Gratitude is a simple act that can yield enormous rewards. When you do this with your children, you will see less entitlement and start to appreciate more.

3. Create Teachable Moments

You found a great opportunity to share with your daughter the importance of freedom when she asked why the Fourth of July is a holiday. Your son saw a man holding a cardboard banner on the side of the road, and this sparked a conversation about charity and helping others.

Every day is full of teachable moments. These are those moments that appear out of the blue and give us a chance to teach our children a valuable lesson. We can’t prepare for them. All we can do is be alert.

Teachable moments can be found in any situation. This is the secret sauce to help you open up your child’s mind and eliminate any entitlement that may be building.

It is important to find these moments, especially during the holidays.

Imagine…

Your 10-year-old son is begging for a new Xbox. The graphics are amazing, the games are fun, and all the other fifth-graders are getting them from their parents.

At $500, it is just too expensive.

You could certainly cut back on necessities or even skip the next month’s auto payment. He would be happy for sure! Would you do him any favors if you did?

No.

Think of it as an opportunity to teach.

It’s time to have an important, real conversation… about finances.

Has he been given an allowance? Tell him that if he wants to buy something so expensive, he will have to pay. You can help him save money by showing him how to do it.

Although I do not advocate paying children to do chores around the home (after all, they don’t get paid for doing the laundry, right? They can earn more money by doing additional work that is outside of their usual responsibilities.

Older kids can mow their neighbors’ lawns or shovel their sidewalks. Lemonade stands are a great idea for younger kids (with your assistance, of course).

This teachable moment can be taken to the next level by going beyond your four walls. If there are volunteer opportunities during the holiday season, take your son to a local shelter, VA, or soup kitchen.

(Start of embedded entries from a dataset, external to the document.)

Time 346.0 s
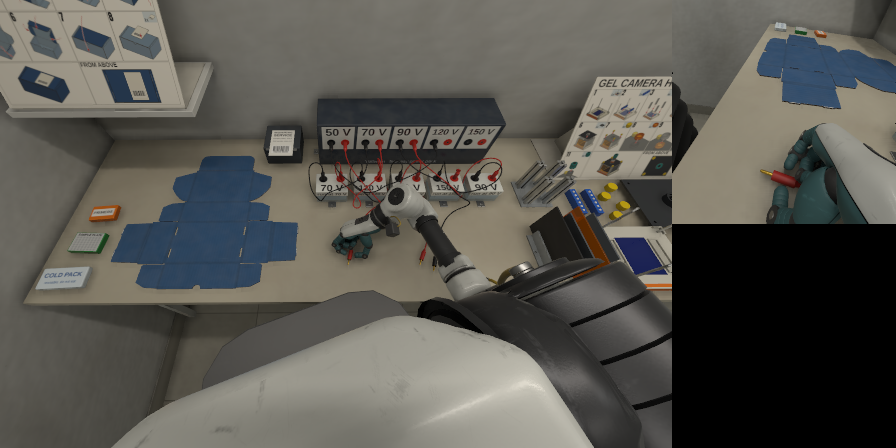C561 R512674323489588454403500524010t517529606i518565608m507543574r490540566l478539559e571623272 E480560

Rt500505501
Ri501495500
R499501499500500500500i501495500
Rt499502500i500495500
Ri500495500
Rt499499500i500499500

Even though not all families can afford expensive gifts, they are still able to enjoy the holiday season. This would make him feel less entitled.

4. Less Presents. Less presents.

Let’s be honest. It’s hard to avoid holiday consumerism. Everywhere you look (or your kids), there is another advertisement tempting you with the newest gadget, device, or toy.

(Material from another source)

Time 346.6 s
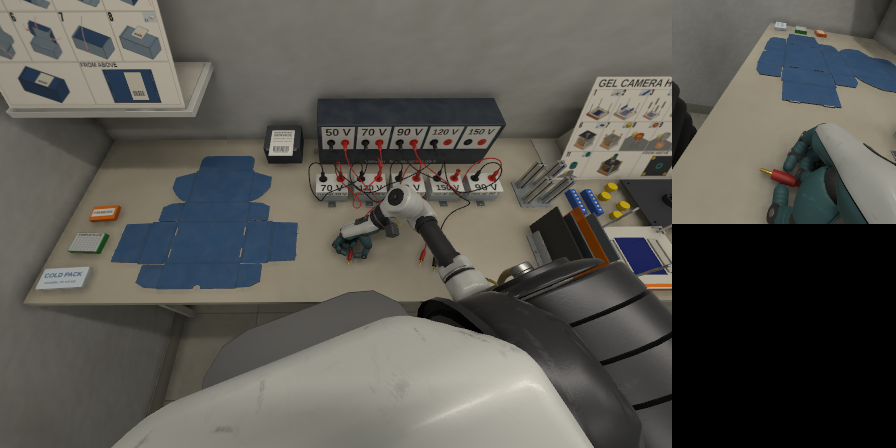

Why would your daughter not feel entitled to a brand-new American Girl doll this year? She was told by the commercial that she deserved it!

This is a difficult decision for you and your kids this year. I want to suggest that you simplify the process to reduce the temptation to buy endless gifts.

More presence. Presents less.

Turn off the TV and radio. Also, step away from social media for a while. These devices are a magnet for temptation.

Choose to buy fewer presents this year. It’s not that I suggest you purchase no gifts this year. After all, it’s the season to give. Just not as many.

 

Please stick to the four items on your child’s list: what they want, what they need, what they wear, and what they read. Simple!

Don’t forget, too, to give with mindfulness. Any parent will tell you that a heartfelt gift is more lasting than ten insignificant ones.

As always, the most valuable gift you can give is your time.

You may think, “Ha!” Why don’t I tell that to my 16-year-old?

This is a truly great gift, even if it means giving the gift differently.

Even teenagers can benefit from some one-on-one time, or as my Positive Parenting Solutions(r) members refer to it, mind, body, and soul time.

Would your 16-year-old enjoy a spa day with Mom? Your 5-year-old would love a trip to the zoo. Choose something fun (together!) Turn it into a present!

You will not only be giving a gift of time and attention but also a great experience. This is a great deal that gives you two things for the price of one!

Final Thoughts

It can be a real drag on the holidays when all your children say is Me, me, me, or “gimme gimme gimme.” I believe that no parent wants to raise a child who is entitled.

Help is never far away. You’ve found the right place if you are currently in the trenches with entitled children and terrified of the holiday season.

These four tips may be simple, but they are so powerful! They are simple but so effective!